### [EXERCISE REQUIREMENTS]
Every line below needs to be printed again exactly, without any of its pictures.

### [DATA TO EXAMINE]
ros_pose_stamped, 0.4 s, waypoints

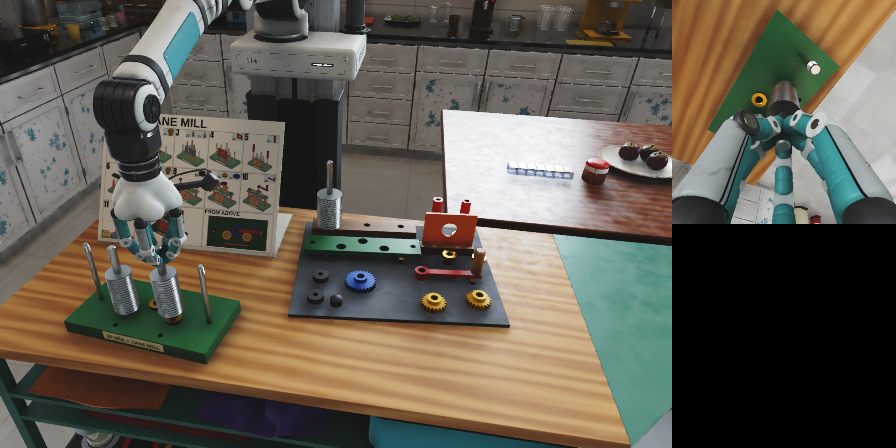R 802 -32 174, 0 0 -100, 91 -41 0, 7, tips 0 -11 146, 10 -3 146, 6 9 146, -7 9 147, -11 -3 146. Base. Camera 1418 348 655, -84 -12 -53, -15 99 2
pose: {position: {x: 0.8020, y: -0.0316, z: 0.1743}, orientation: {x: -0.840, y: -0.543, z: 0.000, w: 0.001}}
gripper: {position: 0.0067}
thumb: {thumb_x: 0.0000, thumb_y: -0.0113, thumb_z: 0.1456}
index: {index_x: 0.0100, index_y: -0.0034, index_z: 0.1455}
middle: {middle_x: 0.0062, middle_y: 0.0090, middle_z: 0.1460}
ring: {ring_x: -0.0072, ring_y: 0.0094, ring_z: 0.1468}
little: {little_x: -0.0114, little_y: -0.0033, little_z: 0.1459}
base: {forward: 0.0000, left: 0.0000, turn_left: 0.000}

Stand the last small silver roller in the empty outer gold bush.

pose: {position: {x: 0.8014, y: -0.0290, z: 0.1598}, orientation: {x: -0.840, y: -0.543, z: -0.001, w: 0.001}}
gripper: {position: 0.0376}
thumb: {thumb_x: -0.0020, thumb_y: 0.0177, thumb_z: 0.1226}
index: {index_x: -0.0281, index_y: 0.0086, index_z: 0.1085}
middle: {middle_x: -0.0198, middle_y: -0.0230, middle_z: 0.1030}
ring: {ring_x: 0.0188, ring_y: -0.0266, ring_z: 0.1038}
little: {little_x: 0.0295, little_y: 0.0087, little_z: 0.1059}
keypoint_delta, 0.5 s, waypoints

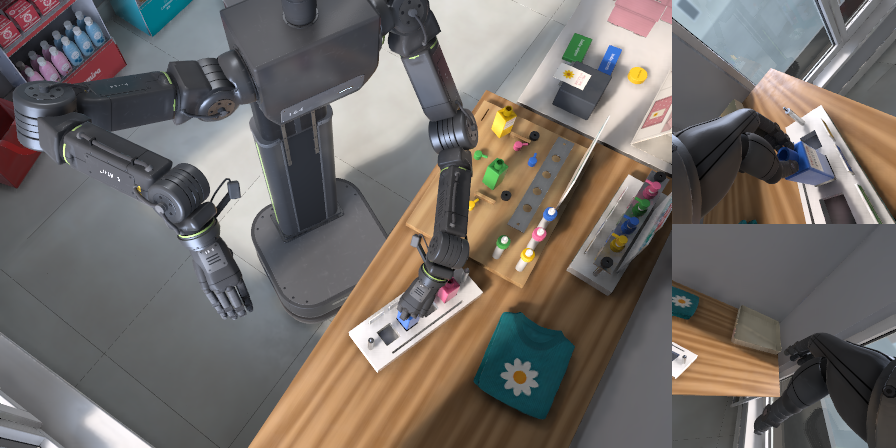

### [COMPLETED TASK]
ros_pose_stamped, 0.4 s, waypoints

R 802 -32 174, 0 0 -100, 91 -41 0, 7, tips 0 -11 146, 10 -3 146, 6 9 146, -7 9 147, -11 -3 146. Base. Camera 1418 348 655, -84 -12 -53, -15 99 2
pose: {position: {x: 0.8020, y: -0.0316, z: 0.1743}, orientation: {x: -0.840, y: -0.543, z: 0.000, w: 0.001}}
gripper: {position: 0.0067}
thumb: {thumb_x: 0.0000, thumb_y: -0.0113, thumb_z: 0.1456}
index: {index_x: 0.0100, index_y: -0.0034, index_z: 0.1455}
middle: {middle_x: 0.0062, middle_y: 0.0090, middle_z: 0.1460}
ring: {ring_x: -0.0072, ring_y: 0.0094, ring_z: 0.1468}
little: {little_x: -0.0114, little_y: -0.0033, little_z: 0.1459}
base: {forward: 0.0000, left: 0.0000, turn_left: 0.000}

Stand the last small silver roller in the empty outer gold bush.

pose: {position: {x: 0.8014, y: -0.0290, z: 0.1598}, orientation: {x: -0.840, y: -0.543, z: -0.001, w: 0.001}}
gripper: {position: 0.0376}
thumb: {thumb_x: -0.0020, thumb_y: 0.0177, thumb_z: 0.1226}
index: {index_x: -0.0281, index_y: 0.0086, index_z: 0.1085}
middle: {middle_x: -0.0198, middle_y: -0.0230, middle_z: 0.1030}
ring: {ring_x: 0.0188, ring_y: -0.0266, ring_z: 0.1038}
little: {little_x: 0.0295, little_y: 0.0087, little_z: 0.1059}
keypoint_delta, 0.5 s, waypoints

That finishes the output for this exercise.